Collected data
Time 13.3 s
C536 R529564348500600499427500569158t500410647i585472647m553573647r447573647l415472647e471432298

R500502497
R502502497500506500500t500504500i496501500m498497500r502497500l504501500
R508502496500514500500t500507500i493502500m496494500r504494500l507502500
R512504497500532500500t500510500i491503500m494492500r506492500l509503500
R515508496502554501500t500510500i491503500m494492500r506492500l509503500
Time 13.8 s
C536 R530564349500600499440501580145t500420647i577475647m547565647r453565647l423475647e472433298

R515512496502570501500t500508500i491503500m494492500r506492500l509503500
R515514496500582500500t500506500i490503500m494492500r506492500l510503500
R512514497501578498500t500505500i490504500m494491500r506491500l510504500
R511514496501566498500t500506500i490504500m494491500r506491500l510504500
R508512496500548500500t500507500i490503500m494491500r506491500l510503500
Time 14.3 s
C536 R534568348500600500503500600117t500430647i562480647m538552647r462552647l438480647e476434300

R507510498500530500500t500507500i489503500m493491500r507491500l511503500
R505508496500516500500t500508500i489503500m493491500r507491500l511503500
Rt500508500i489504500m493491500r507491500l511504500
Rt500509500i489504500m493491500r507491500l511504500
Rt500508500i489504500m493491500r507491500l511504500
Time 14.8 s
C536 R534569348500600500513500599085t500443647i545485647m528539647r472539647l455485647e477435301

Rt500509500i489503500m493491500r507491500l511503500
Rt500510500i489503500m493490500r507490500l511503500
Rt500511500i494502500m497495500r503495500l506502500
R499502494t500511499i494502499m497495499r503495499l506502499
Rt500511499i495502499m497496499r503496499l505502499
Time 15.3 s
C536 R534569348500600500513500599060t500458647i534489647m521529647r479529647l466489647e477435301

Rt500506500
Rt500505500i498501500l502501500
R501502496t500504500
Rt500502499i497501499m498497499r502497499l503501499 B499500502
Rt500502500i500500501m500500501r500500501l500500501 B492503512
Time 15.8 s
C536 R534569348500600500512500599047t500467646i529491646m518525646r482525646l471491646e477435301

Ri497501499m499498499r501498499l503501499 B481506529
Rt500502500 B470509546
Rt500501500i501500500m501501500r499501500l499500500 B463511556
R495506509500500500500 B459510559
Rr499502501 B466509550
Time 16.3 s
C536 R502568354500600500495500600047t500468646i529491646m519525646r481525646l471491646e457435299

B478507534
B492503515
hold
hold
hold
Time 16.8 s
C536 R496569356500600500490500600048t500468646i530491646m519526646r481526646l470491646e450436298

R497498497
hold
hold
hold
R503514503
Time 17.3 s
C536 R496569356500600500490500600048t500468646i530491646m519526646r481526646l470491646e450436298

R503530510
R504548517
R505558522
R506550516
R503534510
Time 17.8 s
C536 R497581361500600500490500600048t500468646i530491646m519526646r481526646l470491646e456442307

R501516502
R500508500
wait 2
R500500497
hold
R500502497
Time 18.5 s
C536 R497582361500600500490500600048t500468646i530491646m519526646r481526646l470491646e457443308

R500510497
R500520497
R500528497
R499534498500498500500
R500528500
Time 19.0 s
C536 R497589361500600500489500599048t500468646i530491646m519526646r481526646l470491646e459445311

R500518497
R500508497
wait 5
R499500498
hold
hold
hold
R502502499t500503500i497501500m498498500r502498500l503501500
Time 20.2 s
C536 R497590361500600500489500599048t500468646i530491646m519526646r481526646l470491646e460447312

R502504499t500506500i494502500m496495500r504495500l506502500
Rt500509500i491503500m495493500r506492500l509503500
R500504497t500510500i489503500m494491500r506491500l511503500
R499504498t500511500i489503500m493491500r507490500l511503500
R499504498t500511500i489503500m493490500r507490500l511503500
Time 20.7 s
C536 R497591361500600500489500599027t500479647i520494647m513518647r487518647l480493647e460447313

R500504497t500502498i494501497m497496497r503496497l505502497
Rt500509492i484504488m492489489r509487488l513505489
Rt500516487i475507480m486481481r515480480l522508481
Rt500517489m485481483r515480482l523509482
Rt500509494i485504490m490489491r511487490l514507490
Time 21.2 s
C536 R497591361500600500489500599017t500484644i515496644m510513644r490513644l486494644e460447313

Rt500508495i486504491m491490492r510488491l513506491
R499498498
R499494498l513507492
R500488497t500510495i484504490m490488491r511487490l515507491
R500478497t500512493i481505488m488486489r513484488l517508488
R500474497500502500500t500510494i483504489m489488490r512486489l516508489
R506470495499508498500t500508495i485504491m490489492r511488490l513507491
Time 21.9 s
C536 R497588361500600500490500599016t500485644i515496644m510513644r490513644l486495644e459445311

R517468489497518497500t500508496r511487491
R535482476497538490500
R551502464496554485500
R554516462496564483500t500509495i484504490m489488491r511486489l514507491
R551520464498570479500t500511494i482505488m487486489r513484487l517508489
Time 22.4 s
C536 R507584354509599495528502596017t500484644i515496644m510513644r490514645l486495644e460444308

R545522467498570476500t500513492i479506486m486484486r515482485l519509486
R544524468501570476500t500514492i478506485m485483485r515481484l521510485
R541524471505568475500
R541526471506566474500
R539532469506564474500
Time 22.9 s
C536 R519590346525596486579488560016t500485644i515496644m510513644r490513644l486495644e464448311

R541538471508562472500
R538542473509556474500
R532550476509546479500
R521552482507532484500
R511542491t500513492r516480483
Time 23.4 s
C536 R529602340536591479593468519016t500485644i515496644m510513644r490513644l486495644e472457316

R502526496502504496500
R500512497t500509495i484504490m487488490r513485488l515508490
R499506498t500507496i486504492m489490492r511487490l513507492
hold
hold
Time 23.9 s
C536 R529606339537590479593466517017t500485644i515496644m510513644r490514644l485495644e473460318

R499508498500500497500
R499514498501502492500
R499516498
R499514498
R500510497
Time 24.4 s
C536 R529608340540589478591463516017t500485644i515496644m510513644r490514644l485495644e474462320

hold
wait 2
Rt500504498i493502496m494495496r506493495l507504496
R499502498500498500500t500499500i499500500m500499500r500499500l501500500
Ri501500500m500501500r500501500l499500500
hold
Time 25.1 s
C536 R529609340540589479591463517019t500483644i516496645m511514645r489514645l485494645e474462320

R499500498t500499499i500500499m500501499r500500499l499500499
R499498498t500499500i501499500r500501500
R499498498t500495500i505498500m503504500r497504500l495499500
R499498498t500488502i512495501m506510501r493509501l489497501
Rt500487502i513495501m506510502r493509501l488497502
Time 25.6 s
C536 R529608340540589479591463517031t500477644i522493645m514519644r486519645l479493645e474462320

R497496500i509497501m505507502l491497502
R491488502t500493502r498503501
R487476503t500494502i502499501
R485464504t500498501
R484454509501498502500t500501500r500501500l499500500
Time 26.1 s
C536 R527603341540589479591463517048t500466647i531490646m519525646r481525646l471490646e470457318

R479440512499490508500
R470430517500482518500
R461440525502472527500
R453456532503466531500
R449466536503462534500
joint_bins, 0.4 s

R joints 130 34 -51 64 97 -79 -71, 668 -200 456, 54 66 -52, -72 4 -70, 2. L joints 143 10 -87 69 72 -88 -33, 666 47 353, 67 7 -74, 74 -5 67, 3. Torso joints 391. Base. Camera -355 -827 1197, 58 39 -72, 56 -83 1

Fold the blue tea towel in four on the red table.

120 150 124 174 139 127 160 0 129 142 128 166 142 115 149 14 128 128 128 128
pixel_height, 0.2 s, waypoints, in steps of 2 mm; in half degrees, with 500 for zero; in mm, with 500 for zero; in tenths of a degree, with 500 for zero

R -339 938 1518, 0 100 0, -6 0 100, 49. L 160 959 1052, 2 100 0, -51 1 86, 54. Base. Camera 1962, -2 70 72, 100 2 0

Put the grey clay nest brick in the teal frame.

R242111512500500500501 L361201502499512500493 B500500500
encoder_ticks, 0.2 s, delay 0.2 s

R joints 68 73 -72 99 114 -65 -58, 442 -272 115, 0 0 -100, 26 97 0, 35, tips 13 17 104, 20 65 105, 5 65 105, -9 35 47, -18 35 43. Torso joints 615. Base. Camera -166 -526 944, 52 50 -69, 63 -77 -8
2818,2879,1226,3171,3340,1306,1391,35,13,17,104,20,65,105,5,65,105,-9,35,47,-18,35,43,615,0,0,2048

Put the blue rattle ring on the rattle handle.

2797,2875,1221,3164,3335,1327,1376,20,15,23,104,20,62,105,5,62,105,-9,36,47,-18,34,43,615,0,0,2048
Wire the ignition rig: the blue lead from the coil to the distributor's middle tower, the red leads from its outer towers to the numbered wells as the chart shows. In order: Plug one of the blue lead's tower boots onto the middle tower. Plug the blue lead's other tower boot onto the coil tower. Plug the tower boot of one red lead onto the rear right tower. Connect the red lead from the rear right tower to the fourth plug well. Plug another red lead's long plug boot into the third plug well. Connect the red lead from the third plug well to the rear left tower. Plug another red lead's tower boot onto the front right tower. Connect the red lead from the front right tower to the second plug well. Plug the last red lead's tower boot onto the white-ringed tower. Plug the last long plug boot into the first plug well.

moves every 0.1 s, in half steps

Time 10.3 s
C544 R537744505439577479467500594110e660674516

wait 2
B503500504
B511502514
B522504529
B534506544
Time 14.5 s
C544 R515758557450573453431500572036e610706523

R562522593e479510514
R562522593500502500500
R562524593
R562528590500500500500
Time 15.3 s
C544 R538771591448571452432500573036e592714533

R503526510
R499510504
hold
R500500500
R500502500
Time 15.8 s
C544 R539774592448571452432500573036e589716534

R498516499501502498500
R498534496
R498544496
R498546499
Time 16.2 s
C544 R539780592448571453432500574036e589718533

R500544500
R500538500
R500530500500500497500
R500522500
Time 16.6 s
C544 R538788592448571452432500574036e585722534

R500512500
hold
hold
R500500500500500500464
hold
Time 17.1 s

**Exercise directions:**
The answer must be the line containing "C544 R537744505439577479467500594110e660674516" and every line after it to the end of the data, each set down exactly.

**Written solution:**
C544 R537744505439577479467500594110e660674516

wait 2
B503500504
B511502514
B522504529
B534506544
Time 14.5 s
C544 R515758557450573453431500572036e610706523

R562522593e479510514
R562522593500502500500
R562524593
R562528590500500500500
Time 15.3 s
C544 R538771591448571452432500573036e592714533

R503526510
R499510504
hold
R500500500
R500502500
Time 15.8 s
C544 R539774592448571452432500573036e589716534

R498516499501502498500
R498534496
R498544496
R498546499
Time 16.2 s
C544 R539780592448571453432500574036e589718533

R500544500
R500538500
R500530500500500497500
R500522500
Time 16.6 s
C544 R538788592448571452432500574036e585722534

R500512500
hold
hold
R500500500500500500464
hold
Time 17.1 s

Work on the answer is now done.